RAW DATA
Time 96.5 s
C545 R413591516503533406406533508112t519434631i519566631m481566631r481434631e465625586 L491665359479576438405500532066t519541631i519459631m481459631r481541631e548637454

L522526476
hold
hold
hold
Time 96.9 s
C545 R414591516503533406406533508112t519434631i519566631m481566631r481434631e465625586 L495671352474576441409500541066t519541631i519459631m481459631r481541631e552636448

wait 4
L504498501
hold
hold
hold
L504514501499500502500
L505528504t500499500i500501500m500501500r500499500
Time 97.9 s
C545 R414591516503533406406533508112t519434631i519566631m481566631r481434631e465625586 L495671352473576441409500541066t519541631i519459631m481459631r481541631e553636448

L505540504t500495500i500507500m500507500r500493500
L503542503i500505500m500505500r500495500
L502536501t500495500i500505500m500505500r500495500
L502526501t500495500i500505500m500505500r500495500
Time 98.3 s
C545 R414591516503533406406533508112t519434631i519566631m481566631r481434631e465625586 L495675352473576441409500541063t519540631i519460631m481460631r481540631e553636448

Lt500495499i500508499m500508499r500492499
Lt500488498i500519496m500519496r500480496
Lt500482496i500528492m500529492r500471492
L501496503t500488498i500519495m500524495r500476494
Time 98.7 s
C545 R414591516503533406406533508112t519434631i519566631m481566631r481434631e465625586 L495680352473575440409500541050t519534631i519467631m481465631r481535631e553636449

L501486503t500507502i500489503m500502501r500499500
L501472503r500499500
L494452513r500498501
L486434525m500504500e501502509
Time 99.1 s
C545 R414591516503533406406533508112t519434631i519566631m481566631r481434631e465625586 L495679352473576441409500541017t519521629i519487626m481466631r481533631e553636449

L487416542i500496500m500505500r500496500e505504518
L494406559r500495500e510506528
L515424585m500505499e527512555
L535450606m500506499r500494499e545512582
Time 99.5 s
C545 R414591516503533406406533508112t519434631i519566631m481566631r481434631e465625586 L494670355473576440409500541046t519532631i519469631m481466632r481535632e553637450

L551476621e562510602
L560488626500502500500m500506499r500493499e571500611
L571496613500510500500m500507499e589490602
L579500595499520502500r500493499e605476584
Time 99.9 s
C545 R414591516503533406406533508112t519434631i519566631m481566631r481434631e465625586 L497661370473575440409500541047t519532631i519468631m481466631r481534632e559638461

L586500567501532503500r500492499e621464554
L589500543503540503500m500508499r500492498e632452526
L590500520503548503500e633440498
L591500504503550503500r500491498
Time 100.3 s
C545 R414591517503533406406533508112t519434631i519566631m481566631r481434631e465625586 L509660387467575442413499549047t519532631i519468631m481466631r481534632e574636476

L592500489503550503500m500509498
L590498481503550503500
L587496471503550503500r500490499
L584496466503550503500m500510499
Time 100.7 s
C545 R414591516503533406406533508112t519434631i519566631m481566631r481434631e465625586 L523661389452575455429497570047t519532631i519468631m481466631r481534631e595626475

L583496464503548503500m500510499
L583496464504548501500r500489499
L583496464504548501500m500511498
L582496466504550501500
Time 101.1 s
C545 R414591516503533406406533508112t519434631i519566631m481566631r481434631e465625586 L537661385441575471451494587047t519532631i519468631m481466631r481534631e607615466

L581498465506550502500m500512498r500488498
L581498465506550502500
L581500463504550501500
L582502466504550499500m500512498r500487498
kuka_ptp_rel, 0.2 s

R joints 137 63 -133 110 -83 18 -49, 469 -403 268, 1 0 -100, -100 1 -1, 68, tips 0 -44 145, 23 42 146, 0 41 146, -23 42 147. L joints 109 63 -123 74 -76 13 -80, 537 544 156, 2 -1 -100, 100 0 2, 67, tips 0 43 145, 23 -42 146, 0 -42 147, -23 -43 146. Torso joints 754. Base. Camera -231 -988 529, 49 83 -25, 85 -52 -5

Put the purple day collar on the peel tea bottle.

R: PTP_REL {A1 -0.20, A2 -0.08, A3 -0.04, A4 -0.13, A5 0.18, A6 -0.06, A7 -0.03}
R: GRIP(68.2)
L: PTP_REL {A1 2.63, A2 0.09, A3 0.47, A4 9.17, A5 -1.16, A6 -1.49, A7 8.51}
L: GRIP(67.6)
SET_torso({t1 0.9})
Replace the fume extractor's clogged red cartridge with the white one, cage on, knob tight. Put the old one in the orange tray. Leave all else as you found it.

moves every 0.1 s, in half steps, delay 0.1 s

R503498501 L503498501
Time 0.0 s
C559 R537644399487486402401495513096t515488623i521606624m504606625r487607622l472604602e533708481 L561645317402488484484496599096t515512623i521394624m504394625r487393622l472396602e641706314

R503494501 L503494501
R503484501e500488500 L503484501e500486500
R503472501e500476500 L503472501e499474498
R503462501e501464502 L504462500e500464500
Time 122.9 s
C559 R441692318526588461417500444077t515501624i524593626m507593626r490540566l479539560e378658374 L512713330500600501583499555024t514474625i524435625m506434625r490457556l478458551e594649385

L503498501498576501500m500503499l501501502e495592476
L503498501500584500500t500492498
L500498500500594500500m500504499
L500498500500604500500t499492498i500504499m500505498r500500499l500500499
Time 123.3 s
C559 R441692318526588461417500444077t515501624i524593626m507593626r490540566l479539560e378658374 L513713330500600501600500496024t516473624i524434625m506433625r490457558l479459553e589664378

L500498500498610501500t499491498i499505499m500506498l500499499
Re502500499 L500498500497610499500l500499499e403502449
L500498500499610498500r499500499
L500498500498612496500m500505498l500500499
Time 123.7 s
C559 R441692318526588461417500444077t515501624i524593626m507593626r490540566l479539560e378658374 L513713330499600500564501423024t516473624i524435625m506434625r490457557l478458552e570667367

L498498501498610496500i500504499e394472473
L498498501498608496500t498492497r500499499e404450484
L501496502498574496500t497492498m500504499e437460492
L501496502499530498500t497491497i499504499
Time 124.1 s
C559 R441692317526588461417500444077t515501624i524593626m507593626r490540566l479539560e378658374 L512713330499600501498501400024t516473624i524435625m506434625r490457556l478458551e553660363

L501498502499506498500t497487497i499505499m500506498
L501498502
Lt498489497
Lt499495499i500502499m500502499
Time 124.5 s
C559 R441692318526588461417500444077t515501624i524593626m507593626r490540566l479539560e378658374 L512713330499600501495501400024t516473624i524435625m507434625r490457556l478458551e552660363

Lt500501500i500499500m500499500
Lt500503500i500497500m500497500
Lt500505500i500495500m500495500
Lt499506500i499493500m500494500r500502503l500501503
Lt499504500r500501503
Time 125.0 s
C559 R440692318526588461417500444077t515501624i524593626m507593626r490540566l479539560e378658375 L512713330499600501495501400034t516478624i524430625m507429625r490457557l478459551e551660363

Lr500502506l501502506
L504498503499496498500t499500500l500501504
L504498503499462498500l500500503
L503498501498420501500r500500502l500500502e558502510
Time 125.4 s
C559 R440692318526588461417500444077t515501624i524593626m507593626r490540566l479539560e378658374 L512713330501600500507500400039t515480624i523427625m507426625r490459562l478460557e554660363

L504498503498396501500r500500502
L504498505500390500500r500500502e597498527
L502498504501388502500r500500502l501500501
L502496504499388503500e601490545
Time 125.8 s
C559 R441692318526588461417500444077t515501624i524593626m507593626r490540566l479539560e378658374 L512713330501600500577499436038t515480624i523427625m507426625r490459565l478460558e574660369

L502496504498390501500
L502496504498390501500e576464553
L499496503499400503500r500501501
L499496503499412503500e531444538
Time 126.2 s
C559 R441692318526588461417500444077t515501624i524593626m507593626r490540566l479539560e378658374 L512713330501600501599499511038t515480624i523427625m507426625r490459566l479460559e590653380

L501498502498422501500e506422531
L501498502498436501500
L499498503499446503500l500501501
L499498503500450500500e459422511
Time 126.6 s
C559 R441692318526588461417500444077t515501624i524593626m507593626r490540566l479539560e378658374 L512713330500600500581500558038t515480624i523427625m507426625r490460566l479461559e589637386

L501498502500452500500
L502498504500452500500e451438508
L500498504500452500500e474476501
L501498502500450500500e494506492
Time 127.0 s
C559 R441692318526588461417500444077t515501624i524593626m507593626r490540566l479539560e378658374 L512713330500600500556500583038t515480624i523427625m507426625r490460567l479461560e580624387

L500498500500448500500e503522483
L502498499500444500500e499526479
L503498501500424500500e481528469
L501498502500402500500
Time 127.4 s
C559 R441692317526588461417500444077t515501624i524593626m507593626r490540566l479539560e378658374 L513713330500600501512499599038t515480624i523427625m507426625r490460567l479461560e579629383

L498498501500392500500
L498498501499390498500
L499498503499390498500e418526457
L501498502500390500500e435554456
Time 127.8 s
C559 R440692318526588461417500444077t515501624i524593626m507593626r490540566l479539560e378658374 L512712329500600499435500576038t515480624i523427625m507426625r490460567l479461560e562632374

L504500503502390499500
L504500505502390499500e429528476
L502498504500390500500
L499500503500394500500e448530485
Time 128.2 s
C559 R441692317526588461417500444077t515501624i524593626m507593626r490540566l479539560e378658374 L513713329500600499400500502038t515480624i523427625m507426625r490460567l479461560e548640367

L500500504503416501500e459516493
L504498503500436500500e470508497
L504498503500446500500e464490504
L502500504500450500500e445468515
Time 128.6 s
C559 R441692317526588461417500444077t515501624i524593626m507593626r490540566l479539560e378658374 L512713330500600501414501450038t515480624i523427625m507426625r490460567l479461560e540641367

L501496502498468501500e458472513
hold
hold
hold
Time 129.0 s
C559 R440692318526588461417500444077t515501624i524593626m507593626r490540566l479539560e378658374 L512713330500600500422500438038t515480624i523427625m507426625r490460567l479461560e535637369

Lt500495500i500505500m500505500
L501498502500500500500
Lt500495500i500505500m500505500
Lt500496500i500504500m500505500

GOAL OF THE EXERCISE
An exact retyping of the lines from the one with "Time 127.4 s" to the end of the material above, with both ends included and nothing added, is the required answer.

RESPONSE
Time 127.4 s
C559 R441692317526588461417500444077t515501624i524593626m507593626r490540566l479539560e378658374 L513713330500600501512499599038t515480624i523427625m507426625r490460567l479461560e579629383

L498498501500392500500
L498498501499390498500
L499498503499390498500e418526457
L501498502500390500500e435554456
Time 127.8 s
C559 R440692318526588461417500444077t515501624i524593626m507593626r490540566l479539560e378658374 L512712329500600499435500576038t515480624i523427625m507426625r490460567l479461560e562632374

L504500503502390499500
L504500505502390499500e429528476
L502498504500390500500
L499500503500394500500e448530485
Time 128.2 s
C559 R441692317526588461417500444077t515501624i524593626m507593626r490540566l479539560e378658374 L513713329500600499400500502038t515480624i523427625m507426625r490460567l479461560e548640367

L500500504503416501500e459516493
L504498503500436500500e470508497
L504498503500446500500e464490504
L502500504500450500500e445468515
Time 128.6 s
C559 R441692317526588461417500444077t515501624i524593626m507593626r490540566l479539560e378658374 L512713330500600501414501450038t515480624i523427625m507426625r490460567l479461560e540641367

L501496502498468501500e458472513
hold
hold
hold
Time 129.0 s
C559 R440692318526588461417500444077t515501624i524593626m507593626r490540566l479539560e378658374 L512713330500600500422500438038t515480624i523427625m507426625r490460567l479461560e535637369

Lt500495500i500505500m500505500
L501498502500500500500
Lt500495500i500505500m500505500
Lt500496500i500504500m500505500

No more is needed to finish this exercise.